In effect there are five different kinds of glial cell: the astrocytes, the oligodendrocytes, the Schwann cells, the microglial cells and the satellite cells. The astrocytes (the name is derived from their star shape) are very relevant, linked to the functions of the neurons, and it can be said that they control the formation of the synapses, which they isolate, forming a kind of external barrier. The same happens near the nodes of Ranvier, near where the Na+ and K+ channels are concentrated.

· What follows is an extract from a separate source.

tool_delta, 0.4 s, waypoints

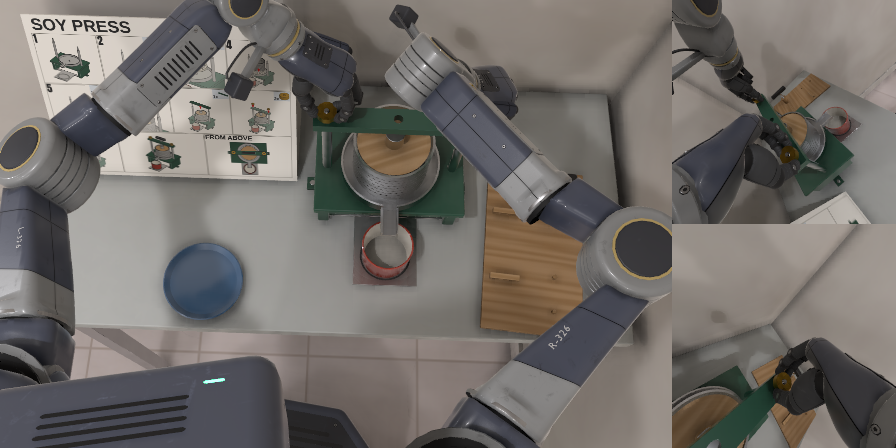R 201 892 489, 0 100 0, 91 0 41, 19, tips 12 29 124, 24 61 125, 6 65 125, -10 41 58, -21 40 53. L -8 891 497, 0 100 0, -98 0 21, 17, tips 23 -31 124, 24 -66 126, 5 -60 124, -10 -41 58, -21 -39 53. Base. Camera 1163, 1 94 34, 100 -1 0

As mentioned above, these cells also transport ions and other substances required in an intercellular pathway by the neurons and participate in the mechanism of production of energy in the CNS, providing energetic substrates in an activity-dependent manner (pyruvate, lactate, glucose). They also regulate the level of glutamate in the synaptic space, removing K+ from these spaces, regulate the pH of the cerebrospinal fluid and connect the synaptic activity with the blood flux. Finally they protect against oxidation stress and remove toxic substances (such as ammonia and cell detritus). Note that a Mn2+ enzyme (glutamine synthetase) occurs specifically in the astrocytes and converts glutamate and ammonia to gluta mine. The astrocytes and the neurons communicate via intercellular holes or channels that allow the trafficking of ions and small molecules in the so-called "gap junctions" but they can also act by extracellular trafficking of ions and signalling molecules. In this way they help to produce a kind of network in which information circulates in the relevant areas of the brain as a chain of reactions.
Two other kinds of glial cell are the oligodendrocytes (in the CNS of evolved vertebrates) and the Schwann cells (in the PNS), both of which produce the myelin layers that coat the neuronal axons, isolating them from electronic effects and controlling the concentration of the ionic Na+/K+ channels in the nodes of Ranvier. The fourth kind of glial cell is the group of the small microglial cells that have a neuroimmunological function, responding to disease or aggression, phagocytosing cell detritus and providing anti-inflammatory responses; they have, therefore, a function of protection of other cells. The last of the five glial cells, the satellite cells, give physical support to the neurons in the PNS and help in the regulation of the external chemical environment.